Sektördeki yeniliklerden bahsetmeye devam eden Elif Çelik, “Öte yandan sağlıklı yaşam için çok hızlı adımlar atılıyor. Artık bileğe takılan bir bant ile her an nabız, şeker ve tansiyonu ölçen sistemler var. Bu gibi gelişen sağlık teknolojilerini de önemsiyoruz. Önümüzdeki 5 yıl içinde hem tedavide hem de tanı alanında daha inovatif ürün ve teknolojileri ülkemize getirme iddiamız var” diyerek hedeflerinden de bahsediyor.

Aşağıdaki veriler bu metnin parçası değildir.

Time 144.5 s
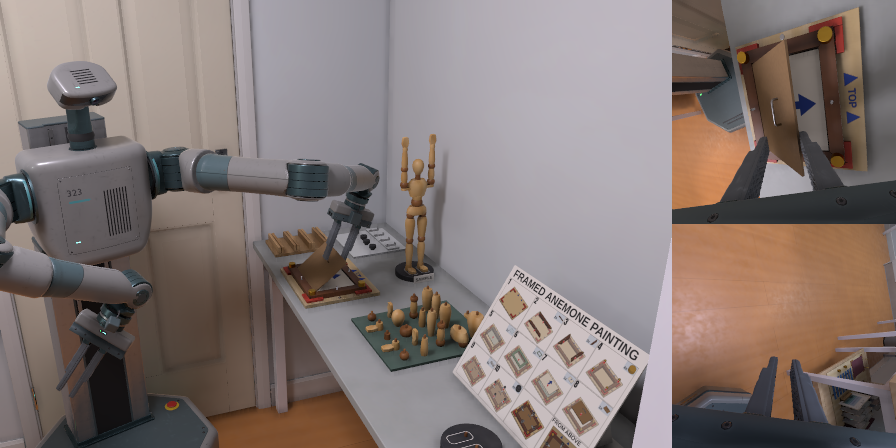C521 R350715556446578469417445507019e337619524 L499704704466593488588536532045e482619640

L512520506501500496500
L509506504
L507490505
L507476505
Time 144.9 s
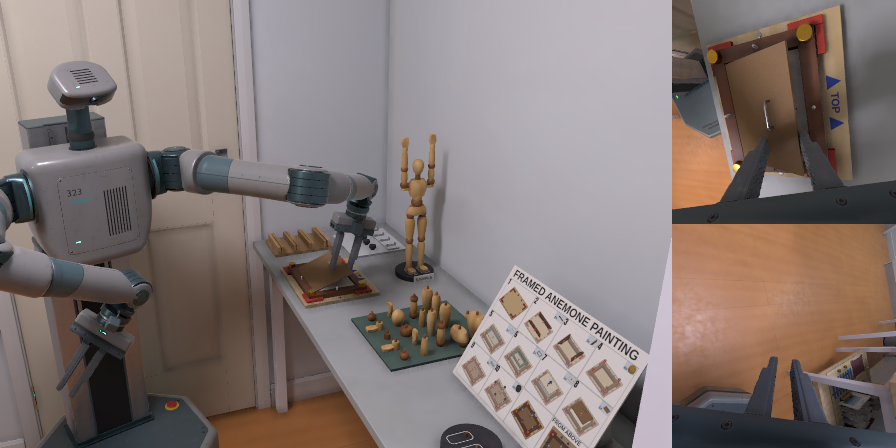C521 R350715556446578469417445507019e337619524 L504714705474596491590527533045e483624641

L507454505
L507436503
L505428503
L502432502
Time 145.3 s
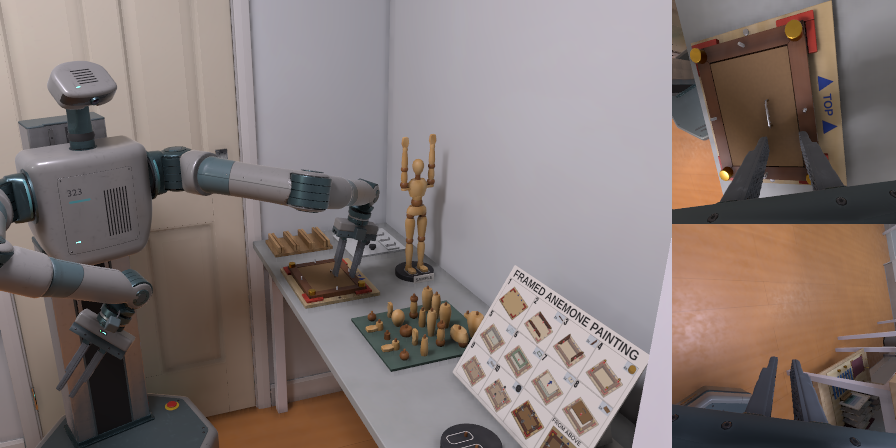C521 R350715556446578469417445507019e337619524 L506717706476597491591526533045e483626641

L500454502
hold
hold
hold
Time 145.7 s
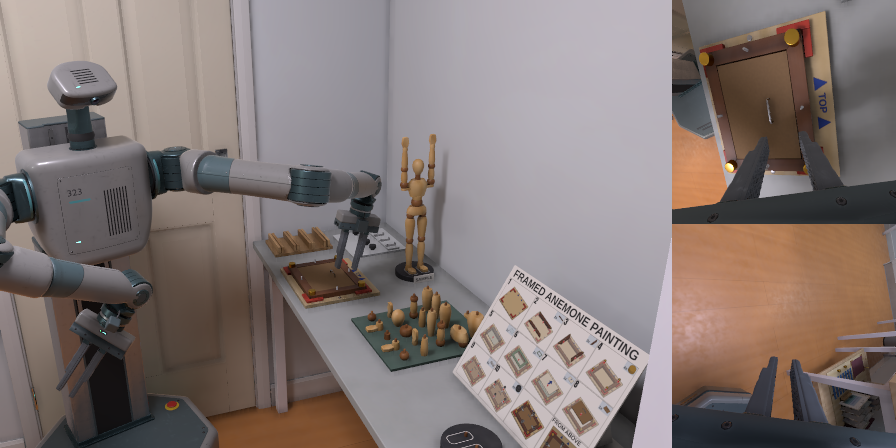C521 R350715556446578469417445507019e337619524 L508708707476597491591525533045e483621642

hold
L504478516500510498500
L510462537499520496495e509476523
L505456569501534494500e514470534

Nadir hastalıkların tedavisi konusuna da dikkat çeken Elif Çelik, “Nadir hastalıklarla ilgili segmente özel olarak odaklıyız. Dünyada 5 bin civarı, tedavisi tam çözümlenmemiş nadir hastalık var, büyük bir ihtiyaç söz konusu. Doğru ürünler ile büyük fark oluşturabiliriz” açıklamasında bulunuyor.

40’lı yaşlar denge için ideal

Yoğun tempo içinde ailesine ve kendisine yeterince zaman ayırıp ayırmadığı konusunda samimi açıklamalarda bulunan Elif Çelik, “Bu konuda dengeyi 40’lı yaşlarda bulabildiğimi itiraf etmeliyim” diyor ve sözlerini şöyle sonlandırıyor: “Ama herkesin dengesi kendine özgü olmalı diye düşünüyorum. Yani evet, bazı günler yine hayatımın çok önemli bir bölümü iş ve seyahat olabiliyor, ama bu durumu mutlaka ailemle, arkadaşlarımla, sevdiğim insanlarla keyifli zamanlar geçirerek dengeliyorum. Hakikaten bugünün iş yaşamında müthiş bir hız ve sürekli değişim içindeyiz, kendinizi arada yavaşlatıp gevşetmeniz gerekiyor.”